Mardi 10 avril, 17 h. L’effervescence règne dans la salle « Peter Benenson » du 169, chaussée de Wavre, où se trouvent les bureaux d’Amnesty. Nous attendons avec une excitation difficilement répressible l’arrivée imminente de celle que nous appelons par son prénom, Teodora.
Il faut dire que son cas a mobilisé beaucoup de nos forces, surtout celles des groupes locaux, dont des dizaines de représentants sont présents ce soir-là. Teodora, c’est cette jeune femme qui a été condamnée à 30 ans d’emprisonnement au Salvador pour « homicide avec circonstances aggravantes ». Son crime ? Avoir accouché d’un enfant mort-né en 2007. Pour cela, elle a passé 10 années de sa vie derrière les barreaux, loin de ses proches et de son fils qu’elle aime tant.
17 h 15 : celle dont la présence se fait tant désirer franchit le pas de la porte. Son large sourire illumine les lieux et les visages. Quelle émotion de la voir libre et parmi nous ! La rencontre peut enfin commencer…
AI : Comment as-tu accueilli la nouvelle de ta libération ?
Quand j’ai eu en mains le document mentionnant ma réduction de peine, je l’ai relu 500 fois. J’ai même oublié de manger ! Je l’ai lu et relu jusqu’à ce que je puisse y croire. Ensuite, quand j’ai finalement été libérée et que j’ai pu prendre mon fils dans mes bras, il m’a dit : « c’est ce que j’ai attendu depuis toutes ces années, maman ». C’était un moment tellement beau, mais, en même temps, j’étais tellement triste.
AI : Comment as-tu vécu ces dix années de prison ?

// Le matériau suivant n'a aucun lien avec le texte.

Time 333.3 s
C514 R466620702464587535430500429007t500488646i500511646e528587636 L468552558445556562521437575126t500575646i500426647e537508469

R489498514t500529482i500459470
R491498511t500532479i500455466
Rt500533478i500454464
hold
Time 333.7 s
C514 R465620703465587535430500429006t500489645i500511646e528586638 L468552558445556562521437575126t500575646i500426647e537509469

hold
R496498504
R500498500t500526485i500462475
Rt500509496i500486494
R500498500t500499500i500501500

Ce n’est pas simple de vivre en prison. Nous y sommes battues et discriminées. J’ai été reconnue coupable d’avortement, et l’avortement est tabou. Pour cette raison, le directeur de la prison a voulu m’enlever le droit de participer aux activités parce qu’il considérait je devais purger une peine plus sévère. Mais j’ai tellement insisté qu’à la fin, j’ai été autorisée à participer à certaines activités. Oui, ces dix années ont été difficiles, mais si moi je suis entrée en prison, la prison n’est jamais entrée en moi. Heureusement, ma famille ne m’a jamais jamais laissée tomber. L’achat d’un billet de bus était pour eux une grosse dépense, mais ils continuaient à venir me rendre visite. Cependant, je n’ai pu voir mon fils — qui avait trois ans au moment de ma condamnation — qu’une ou deux fois par an, et je ne l’ai plus du tout vu ces quatre dernières années. Il avait besoin d’une procuration et cela coûtait trop cher.

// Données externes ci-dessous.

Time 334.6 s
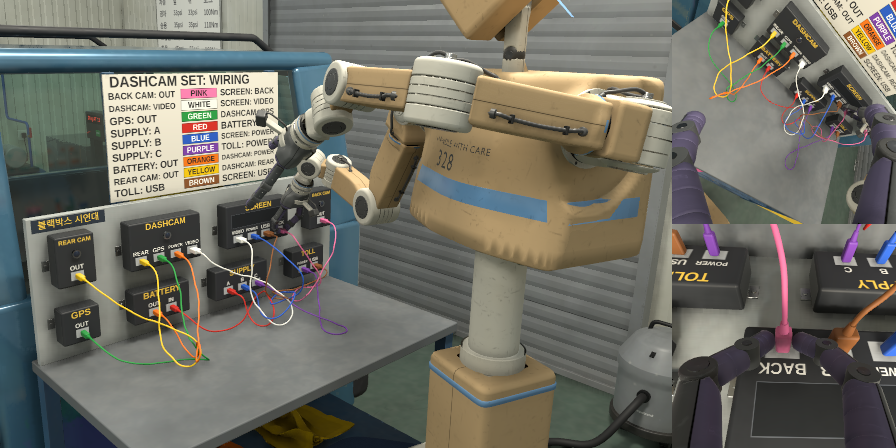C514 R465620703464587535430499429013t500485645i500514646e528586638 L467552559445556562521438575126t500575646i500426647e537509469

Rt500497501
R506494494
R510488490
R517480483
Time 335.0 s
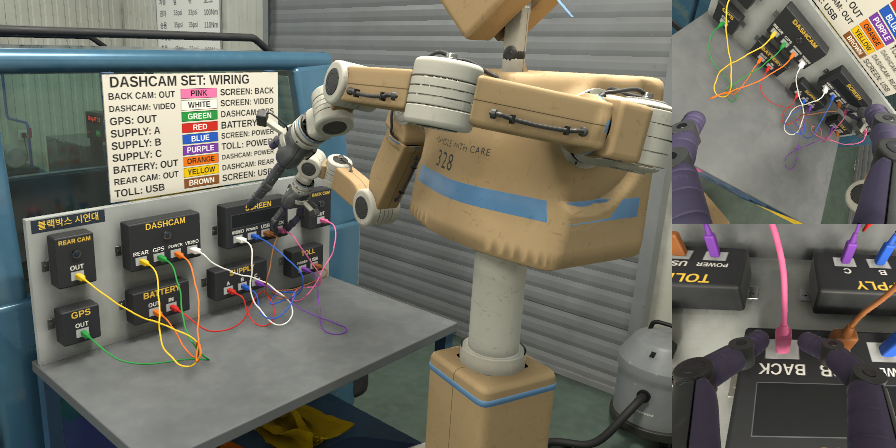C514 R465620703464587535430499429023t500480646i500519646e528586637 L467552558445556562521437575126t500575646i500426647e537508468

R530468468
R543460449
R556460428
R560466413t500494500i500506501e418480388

AI : À quel point toute cette mobilisation en ta faveur t’a aidée ?
Le soutien international est la chose la plus précieuse que moi et d’autres femmes pouvons obtenir dans cette situation. Chaque signe du monde extérieur nous fortifie d’espoir. Toutes ces signatures de pétitions visant à me faire libérer ont fait la différence. Aujourd’hui, je suis l’image de ce à quoi peuvent mener tous vos efforts et je suis un miroir pour toutes les autres femmes prises au piège de cette injustice. Je ne suis pas un conte de fées, je suis une histoire vraie. Tout ce soutien que j’ai reçu de tous ces gens partout dans le monde a planté une graine d’espoir dans mon cœur, et cela a donné naissance à une petite lumière, qui continue de brûler.

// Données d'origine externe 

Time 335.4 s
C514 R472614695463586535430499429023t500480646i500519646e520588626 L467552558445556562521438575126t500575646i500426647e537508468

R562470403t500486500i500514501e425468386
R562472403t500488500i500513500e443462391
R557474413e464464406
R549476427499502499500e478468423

AI : Comment vois-tu ton futur maintenant que tu es libre ?
J’aimerais maintenant recevoir une bourse pour pouvoir étudier le droit, pour agir contre l’injustice qui prévaut au Salvador Maria Teresa [1] , moi-même et les autres femmes qui ont été libérées, nous allons nous battre ensemble pour la libération d’autres femmes innocentes qui sont en prison. Parce que perdre un enfant n’est pas un crime. Cela peut arriver à n’importe quelle femme. Et pourtant, nous sommes traitées comme des criminelles par le gouvernement salvadorien.